北山、京の北に拡がる山々、その山里での生活を楽しんでいます。

貞任峠、昔の貞任塚

2008-11-17 20:16:50 | 歴史・社寺・史跡など
今日は京北ボランティアガイドの現地研修ということで宇津城趾と貞任峠を訪れました。本日の先生は地元、宇津にお住まいの池上保さん。コミュニティセンターで宇津、宇津氏、城趾、等々を解説していただきました。会長の一瀬裕子さんや顧問の大平先生を始め計7名が参加しました。

まず宇津城へとあえぎあえぎ登ったのですが、これはちょっと整理が大変ですので、今日は貞任峠へ行った部分を報告します。予備知識として、18年7月3日に<貞任峠・柚の育たない里・貞任伝説>と題して書きましたので<ここ>をクリックして読んでみてください。

ここ京北の宇津に伝わる貞任伝説の概略は上の記事の通りなのですが、その場所を示す祠が現在の峠にあります。しかしこの祠がある位置は昔から伝えられている首塚の所ではない事を今日池上保さんに教えていただきました。ではその場所はと道を探しながら見付ける事が出来ました。トップの写真がそれです。

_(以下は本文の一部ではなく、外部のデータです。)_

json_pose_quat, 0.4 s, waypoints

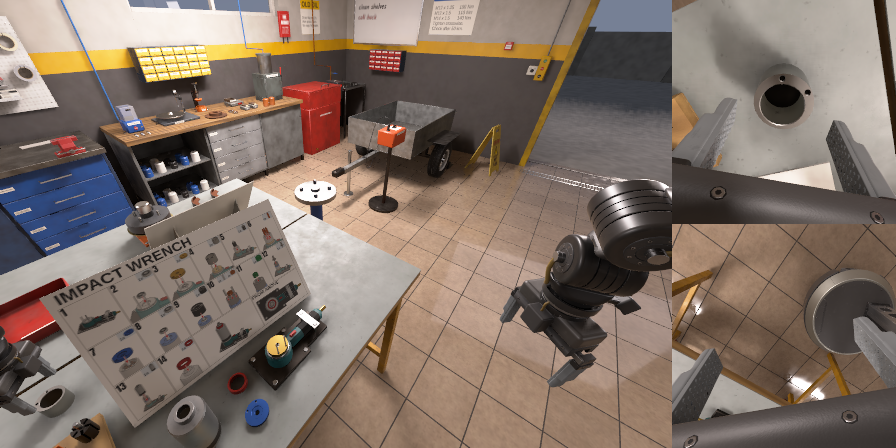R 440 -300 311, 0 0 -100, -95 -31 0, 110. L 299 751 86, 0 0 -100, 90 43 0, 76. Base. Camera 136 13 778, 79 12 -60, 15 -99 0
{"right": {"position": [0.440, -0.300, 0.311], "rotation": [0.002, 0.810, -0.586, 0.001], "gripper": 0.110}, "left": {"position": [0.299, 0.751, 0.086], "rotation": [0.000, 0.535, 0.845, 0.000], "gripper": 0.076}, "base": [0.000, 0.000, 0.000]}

現在の峠は宇津峡公園の対岸に登り口の案内が立っていますが、そこから登った峠にある祠の少し下、すなわち祠に向かって左、に古い道を探して少し下って行くと、大きな杉の木があります。これが目印になります。その傍に貞任の首塚の石碑が枯葉に埋もれていました。枯葉を取り除いて撮影しました。そうか、こんな小さな石碑であれば見過ごしてしまいますね。しかし私にとっては本日最大の喜びでした。昔はこうであったよ、と本当の事を教えていただいたからです。今この記録を残しておかないと、今日見た石碑は恐らく地中に埋もれてします可能性が高いでしょう。池上さん自身もあれ、この辺りだったんだけど、と最初は迷われました。私がこっちにも道がありますよと、池上さんに教えていただいた杉の木を探して見付けました。池上さんの話によると、昔の峠道は博労さんが牛を連れたりもしていたそうですが一部崩壊したため現在の道になっているそうです。その為この地点は忘れされようとしていたのでしょう。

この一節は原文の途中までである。